I could share my random code.
The function names are a little long but everything works as expected. I use PCG as a generator rather than boost.
The ranges are inclusive. Which means when selecting by index from a container you'll want to do size() - 1 in the max field.
Unity3D does the opposite and uses an exclusive range. Which is quite annoying when you're rolling for things other than indices to access containers. (it excludes the max not the min parameter. )
I have a function in my random code that seeds the rng. the first parameter is a bool, where true means use a random device. The second parameter, let's you set a specific seed. But it also has a default seed so you can just seedTheRng(false).
This allows a simple edit in source to change the random from using a fixed seed each startup to something that doesn't.
OOP is a bullshit choice for getting random numbers. It's better to have copies of the seeds and reseed the generator than to have multiple generator objects hanging around. Although I haven't looked that much under the hood of PCG, maybe it handles copying and references to a generator quite optimally.

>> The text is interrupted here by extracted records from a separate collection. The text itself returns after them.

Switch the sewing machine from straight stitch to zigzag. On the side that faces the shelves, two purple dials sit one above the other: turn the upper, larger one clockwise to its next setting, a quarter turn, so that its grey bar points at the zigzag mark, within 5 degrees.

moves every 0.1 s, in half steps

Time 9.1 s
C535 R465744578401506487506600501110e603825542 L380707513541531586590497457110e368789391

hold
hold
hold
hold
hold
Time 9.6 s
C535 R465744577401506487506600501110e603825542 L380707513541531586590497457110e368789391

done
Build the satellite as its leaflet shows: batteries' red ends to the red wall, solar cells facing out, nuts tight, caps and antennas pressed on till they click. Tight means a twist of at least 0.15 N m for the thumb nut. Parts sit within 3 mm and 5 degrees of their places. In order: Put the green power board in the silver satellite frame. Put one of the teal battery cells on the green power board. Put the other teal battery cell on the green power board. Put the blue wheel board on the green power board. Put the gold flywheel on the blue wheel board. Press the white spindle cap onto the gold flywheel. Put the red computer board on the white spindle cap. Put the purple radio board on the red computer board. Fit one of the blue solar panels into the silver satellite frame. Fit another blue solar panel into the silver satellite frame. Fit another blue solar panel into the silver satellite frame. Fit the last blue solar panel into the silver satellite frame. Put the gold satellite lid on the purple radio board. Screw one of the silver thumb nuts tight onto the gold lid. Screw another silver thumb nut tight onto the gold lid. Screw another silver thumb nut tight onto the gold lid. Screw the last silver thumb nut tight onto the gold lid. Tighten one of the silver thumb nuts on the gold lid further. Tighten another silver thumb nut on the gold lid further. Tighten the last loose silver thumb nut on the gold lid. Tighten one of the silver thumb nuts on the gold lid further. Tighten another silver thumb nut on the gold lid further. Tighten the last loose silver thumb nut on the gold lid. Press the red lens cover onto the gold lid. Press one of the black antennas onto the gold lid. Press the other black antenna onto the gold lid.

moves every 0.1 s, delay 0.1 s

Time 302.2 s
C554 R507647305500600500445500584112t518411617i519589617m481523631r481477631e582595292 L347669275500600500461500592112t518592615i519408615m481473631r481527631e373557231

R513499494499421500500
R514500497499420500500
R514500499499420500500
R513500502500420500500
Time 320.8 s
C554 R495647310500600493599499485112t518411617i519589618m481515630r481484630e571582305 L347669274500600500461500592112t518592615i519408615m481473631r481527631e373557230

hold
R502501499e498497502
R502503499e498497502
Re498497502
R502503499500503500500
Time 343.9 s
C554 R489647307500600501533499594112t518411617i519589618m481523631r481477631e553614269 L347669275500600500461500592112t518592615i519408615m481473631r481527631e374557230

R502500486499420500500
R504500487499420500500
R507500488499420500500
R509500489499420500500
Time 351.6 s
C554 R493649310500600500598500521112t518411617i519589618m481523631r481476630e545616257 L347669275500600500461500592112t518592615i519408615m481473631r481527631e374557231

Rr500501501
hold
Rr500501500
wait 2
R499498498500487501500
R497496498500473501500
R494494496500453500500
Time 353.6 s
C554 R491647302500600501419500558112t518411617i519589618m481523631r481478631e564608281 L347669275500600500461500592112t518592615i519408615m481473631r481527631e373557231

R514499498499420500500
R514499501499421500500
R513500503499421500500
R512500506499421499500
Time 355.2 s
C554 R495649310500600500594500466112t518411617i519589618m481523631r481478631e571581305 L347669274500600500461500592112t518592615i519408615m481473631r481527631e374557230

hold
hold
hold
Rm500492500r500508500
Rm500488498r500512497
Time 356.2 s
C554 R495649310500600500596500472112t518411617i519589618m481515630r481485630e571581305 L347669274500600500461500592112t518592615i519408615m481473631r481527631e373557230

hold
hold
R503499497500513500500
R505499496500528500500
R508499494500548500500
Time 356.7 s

Either way no one wants a generator object to take a shit on their beautiful code with it's ugly presence. So we create non-member functions to wrap-up the presence of what's being used.
As for all this hotbits nonsense I have a function that can test if the random output is working as expected.
(Windows for example will output 0,1,0,1,0,1 or just all 0s, if it cannot find a random device. But don't take my word for it.)
This isn't the same as knowing if the entropy collected is fresh or "there". But I suggest just doing a quick test if the values have gone to hell.
If entropy is being pissed away so fast that you need to constantly monitor it, you need to learn to use it better.
source for the PCG, they have a C implementation too. Reminder it's a generator not a way to access any random device.